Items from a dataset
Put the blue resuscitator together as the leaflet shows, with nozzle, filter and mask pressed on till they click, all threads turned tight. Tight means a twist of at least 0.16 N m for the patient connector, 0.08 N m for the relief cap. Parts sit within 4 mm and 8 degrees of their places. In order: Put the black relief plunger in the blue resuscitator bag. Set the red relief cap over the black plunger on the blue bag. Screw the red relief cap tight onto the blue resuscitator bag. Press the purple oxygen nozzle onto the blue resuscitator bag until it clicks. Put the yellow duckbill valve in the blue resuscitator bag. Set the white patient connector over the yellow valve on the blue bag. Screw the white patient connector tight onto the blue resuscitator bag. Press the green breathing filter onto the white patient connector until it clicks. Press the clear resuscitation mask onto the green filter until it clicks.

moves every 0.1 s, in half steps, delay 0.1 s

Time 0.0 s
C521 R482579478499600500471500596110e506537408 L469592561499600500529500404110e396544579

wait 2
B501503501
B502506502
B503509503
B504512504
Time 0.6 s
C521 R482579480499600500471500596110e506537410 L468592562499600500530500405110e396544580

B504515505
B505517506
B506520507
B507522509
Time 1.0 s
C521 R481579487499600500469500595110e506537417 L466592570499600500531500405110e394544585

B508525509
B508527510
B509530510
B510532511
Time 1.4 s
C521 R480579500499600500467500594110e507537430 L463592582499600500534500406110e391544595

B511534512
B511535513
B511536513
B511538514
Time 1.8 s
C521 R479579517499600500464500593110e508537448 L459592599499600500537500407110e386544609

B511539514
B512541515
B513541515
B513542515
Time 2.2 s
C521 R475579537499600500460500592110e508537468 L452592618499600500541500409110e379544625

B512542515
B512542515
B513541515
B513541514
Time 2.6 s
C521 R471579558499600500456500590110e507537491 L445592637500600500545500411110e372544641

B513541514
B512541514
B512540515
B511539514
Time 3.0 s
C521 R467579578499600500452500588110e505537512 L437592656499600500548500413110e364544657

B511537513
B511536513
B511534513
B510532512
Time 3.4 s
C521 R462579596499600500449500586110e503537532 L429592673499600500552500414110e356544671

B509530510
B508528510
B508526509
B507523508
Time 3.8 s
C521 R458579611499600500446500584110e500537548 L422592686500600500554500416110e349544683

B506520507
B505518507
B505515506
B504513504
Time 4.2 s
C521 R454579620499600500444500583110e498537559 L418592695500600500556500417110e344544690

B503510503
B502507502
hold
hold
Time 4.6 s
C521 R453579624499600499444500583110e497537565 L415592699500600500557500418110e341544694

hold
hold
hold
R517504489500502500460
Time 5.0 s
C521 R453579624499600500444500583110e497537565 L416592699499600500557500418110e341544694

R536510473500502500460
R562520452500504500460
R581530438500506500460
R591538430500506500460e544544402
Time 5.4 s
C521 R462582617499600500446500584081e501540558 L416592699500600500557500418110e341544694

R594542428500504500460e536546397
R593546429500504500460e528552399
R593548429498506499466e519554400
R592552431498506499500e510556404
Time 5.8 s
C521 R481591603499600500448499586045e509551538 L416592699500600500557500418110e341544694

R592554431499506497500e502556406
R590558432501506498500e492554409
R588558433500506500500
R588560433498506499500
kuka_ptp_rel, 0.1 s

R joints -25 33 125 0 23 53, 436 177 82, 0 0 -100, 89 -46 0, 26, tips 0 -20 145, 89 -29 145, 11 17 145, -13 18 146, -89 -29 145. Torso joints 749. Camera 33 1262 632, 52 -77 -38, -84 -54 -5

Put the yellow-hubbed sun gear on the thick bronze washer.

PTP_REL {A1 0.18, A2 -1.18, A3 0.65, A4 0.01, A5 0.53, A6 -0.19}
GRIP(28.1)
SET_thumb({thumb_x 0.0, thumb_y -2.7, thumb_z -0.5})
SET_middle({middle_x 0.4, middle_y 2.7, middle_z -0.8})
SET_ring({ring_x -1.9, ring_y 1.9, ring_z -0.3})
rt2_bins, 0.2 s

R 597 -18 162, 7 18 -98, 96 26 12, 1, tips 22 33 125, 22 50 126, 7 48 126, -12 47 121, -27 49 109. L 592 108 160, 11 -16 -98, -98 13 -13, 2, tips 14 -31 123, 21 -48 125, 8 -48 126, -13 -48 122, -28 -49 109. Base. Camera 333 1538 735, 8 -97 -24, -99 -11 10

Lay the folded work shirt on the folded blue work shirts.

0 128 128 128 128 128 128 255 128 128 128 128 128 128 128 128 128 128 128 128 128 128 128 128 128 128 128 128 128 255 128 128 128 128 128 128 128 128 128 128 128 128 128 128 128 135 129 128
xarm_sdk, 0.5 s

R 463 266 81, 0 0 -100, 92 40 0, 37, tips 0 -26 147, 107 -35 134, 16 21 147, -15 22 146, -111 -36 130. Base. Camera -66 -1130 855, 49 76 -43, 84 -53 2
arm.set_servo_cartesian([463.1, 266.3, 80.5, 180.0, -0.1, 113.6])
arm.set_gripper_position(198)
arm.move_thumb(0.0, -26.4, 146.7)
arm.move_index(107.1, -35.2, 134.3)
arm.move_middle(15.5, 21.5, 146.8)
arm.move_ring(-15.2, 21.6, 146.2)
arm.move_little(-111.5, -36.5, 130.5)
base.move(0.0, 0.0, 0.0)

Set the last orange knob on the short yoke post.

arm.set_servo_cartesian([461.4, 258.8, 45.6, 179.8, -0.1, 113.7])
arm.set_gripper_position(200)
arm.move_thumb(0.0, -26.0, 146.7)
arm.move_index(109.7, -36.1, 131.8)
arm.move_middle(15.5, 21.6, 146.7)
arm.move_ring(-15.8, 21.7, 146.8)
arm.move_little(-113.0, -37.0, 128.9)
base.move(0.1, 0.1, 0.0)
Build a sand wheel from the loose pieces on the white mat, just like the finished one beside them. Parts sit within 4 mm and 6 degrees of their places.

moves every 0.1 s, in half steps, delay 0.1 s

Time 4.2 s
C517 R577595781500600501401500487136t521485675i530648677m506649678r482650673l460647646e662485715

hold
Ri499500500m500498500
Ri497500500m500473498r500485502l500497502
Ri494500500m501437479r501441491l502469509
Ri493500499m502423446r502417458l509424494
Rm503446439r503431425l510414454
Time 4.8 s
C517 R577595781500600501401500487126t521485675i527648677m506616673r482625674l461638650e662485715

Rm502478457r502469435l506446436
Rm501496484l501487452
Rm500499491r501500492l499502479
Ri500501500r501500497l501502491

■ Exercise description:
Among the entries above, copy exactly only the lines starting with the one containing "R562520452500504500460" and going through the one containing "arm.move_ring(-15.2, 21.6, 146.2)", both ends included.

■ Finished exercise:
R562520452500504500460
R581530438500506500460
R591538430500506500460e544544402
Time 5.4 s
C521 R462582617499600500446500584081e501540558 L416592699500600500557500418110e341544694

R594542428500504500460e536546397
R593546429500504500460e528552399
R593548429498506499466e519554400
R592552431498506499500e510556404
Time 5.8 s
C521 R481591603499600500448499586045e509551538 L416592699500600500557500418110e341544694

R592554431499506497500e502556406
R590558432501506498500e492554409
R588558433500506500500
R588560433498506499500
kuka_ptp_rel, 0.1 s

R joints -25 33 125 0 23 53, 436 177 82, 0 0 -100, 89 -46 0, 26, tips 0 -20 145, 89 -29 145, 11 17 145, -13 18 146, -89 -29 145. Torso joints 749. Camera 33 1262 632, 52 -77 -38, -84 -54 -5

Put the yellow-hubbed sun gear on the thick bronze washer.

PTP_REL {A1 0.18, A2 -1.18, A3 0.65, A4 0.01, A5 0.53, A6 -0.19}
GRIP(28.1)
SET_thumb({thumb_x 0.0, thumb_y -2.7, thumb_z -0.5})
SET_middle({middle_x 0.4, middle_y 2.7, middle_z -0.8})
SET_ring({ring_x -1.9, ring_y 1.9, ring_z -0.3})
rt2_bins, 0.2 s

R 597 -18 162, 7 18 -98, 96 26 12, 1, tips 22 33 125, 22 50 126, 7 48 126, -12 47 121, -27 49 109. L 592 108 160, 11 -16 -98, -98 13 -13, 2, tips 14 -31 123, 21 -48 125, 8 -48 126, -13 -48 122, -28 -49 109. Base. Camera 333 1538 735, 8 -97 -24, -99 -11 10

Lay the folded work shirt on the folded blue work shirts.

0 128 128 128 128 128 128 255 128 128 128 128 128 128 128 128 128 128 128 128 128 128 128 128 128 128 128 128 128 255 128 128 128 128 128 128 128 128 128 128 128 128 128 128 128 135 129 128
xarm_sdk, 0.5 s

R 463 266 81, 0 0 -100, 92 40 0, 37, tips 0 -26 147, 107 -35 134, 16 21 147, -15 22 146, -111 -36 130. Base. Camera -66 -1130 855, 49 76 -43, 84 -53 2
arm.set_servo_cartesian([463.1, 266.3, 80.5, 180.0, -0.1, 113.6])
arm.set_gripper_position(198)
arm.move_thumb(0.0, -26.4, 146.7)
arm.move_index(107.1, -35.2, 134.3)
arm.move_middle(15.5, 21.5, 146.8)
arm.move_ring(-15.2, 21.6, 146.2)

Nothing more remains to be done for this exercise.